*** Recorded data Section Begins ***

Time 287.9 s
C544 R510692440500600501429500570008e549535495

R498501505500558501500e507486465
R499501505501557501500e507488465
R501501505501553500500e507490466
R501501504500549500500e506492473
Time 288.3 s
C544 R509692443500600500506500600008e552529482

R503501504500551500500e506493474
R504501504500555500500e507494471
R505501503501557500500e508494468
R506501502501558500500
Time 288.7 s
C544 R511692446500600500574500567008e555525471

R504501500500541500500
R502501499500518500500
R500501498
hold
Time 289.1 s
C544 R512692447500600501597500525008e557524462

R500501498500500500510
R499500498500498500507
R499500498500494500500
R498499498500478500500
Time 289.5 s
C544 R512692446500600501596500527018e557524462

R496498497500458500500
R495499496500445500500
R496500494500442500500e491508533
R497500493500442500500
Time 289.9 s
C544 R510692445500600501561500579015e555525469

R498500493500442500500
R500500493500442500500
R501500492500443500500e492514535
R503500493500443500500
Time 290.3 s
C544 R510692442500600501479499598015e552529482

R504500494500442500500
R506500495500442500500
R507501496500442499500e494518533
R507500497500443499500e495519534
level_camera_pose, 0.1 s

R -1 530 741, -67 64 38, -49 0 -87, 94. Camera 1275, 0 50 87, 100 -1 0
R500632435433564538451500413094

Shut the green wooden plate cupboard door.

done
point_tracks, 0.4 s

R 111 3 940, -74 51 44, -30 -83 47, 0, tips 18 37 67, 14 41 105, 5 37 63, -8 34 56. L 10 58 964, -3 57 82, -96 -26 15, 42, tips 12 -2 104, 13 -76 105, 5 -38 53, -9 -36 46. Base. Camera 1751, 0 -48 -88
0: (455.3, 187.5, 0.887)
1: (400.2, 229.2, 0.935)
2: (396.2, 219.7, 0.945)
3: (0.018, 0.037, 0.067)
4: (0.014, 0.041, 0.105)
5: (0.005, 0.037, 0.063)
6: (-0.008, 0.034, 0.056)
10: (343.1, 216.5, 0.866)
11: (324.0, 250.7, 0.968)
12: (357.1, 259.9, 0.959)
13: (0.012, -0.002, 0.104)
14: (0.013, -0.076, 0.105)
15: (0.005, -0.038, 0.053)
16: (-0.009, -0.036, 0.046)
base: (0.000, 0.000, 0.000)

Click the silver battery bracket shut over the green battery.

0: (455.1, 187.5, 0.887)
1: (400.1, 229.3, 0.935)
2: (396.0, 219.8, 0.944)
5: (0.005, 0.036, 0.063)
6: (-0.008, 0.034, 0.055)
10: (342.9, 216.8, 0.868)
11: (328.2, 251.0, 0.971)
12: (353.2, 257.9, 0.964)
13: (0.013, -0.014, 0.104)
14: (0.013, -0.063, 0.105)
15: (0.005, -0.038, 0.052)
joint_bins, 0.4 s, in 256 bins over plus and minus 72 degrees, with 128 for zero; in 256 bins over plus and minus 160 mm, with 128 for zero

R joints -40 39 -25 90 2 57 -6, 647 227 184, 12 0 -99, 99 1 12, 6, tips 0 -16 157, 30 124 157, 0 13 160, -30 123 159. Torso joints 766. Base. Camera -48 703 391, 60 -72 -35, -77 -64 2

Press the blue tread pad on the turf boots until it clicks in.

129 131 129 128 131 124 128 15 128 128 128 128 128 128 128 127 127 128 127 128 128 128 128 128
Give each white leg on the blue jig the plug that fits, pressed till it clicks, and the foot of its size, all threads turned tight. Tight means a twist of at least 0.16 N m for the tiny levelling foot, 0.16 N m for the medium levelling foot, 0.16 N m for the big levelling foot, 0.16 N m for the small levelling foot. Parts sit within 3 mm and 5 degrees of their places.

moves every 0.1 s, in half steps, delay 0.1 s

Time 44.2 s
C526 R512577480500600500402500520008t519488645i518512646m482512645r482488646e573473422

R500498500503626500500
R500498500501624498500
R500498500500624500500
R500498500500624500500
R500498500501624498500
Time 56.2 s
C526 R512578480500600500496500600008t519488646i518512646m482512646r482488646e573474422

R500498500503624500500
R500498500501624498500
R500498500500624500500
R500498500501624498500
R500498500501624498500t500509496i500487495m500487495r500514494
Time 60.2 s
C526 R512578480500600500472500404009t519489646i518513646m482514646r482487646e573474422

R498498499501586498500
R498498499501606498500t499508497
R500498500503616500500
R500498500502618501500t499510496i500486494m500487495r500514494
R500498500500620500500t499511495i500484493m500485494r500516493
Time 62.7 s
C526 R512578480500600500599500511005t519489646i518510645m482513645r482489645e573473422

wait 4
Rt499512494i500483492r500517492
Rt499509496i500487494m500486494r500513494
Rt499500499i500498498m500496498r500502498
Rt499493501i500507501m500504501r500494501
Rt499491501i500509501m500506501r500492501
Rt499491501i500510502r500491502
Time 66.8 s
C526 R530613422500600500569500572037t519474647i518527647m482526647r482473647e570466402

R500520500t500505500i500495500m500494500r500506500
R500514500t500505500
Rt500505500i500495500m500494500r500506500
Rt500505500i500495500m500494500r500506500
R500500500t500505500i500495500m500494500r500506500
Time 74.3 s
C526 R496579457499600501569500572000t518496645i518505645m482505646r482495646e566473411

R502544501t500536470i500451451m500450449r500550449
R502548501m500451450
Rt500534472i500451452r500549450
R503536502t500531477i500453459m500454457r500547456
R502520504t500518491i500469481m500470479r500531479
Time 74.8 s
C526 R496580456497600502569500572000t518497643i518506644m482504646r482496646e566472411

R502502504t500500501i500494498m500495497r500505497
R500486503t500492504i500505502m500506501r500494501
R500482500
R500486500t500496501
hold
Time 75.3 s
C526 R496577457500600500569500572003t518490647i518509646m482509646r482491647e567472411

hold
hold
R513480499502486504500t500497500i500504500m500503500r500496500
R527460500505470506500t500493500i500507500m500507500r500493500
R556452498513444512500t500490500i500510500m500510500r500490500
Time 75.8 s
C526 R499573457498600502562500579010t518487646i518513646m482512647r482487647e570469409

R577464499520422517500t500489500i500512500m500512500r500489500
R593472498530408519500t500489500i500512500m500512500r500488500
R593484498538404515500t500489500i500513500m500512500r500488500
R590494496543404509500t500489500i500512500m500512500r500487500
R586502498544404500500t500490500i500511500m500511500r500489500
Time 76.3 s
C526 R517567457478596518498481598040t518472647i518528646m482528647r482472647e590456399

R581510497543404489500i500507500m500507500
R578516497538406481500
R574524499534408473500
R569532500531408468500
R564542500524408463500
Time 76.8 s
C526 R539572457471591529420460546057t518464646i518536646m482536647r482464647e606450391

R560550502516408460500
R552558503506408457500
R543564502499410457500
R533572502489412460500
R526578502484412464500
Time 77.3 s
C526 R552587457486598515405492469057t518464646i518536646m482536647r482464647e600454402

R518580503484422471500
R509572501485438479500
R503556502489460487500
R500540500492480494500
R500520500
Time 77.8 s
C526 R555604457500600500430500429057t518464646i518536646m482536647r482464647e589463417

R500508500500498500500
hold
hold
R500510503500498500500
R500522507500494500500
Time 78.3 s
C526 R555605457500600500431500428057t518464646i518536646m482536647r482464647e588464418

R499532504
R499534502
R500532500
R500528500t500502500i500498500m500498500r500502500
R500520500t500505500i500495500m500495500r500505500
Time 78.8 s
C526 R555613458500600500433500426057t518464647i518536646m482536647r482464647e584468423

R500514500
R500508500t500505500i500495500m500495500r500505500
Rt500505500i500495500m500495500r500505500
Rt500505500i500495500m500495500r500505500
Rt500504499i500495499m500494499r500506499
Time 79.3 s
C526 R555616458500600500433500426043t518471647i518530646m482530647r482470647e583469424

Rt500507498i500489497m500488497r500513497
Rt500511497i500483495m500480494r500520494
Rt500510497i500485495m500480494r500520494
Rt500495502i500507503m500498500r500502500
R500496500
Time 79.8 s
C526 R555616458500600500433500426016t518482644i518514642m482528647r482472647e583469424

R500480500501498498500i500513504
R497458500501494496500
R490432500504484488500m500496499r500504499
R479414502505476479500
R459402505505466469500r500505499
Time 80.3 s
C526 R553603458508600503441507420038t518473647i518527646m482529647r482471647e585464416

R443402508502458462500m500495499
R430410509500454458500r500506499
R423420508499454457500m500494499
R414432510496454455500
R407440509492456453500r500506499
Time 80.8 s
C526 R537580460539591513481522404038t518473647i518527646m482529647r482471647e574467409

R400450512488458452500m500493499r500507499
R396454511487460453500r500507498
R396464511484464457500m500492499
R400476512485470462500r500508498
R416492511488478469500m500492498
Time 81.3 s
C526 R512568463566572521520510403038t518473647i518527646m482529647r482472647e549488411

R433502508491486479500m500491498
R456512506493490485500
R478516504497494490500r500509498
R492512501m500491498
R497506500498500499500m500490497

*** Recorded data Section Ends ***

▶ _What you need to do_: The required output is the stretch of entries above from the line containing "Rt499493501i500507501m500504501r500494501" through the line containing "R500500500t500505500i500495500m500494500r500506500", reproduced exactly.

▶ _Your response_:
Rt499493501i500507501m500504501r500494501
Rt499491501i500509501m500506501r500492501
Rt499491501i500510502r500491502
Time 66.8 s
C526 R530613422500600500569500572037t519474647i518527647m482526647r482473647e570466402

R500520500t500505500i500495500m500494500r500506500
R500514500t500505500
Rt500505500i500495500m500494500r500506500
Rt500505500i500495500m500494500r500506500
R500500500t500505500i500495500m500494500r500506500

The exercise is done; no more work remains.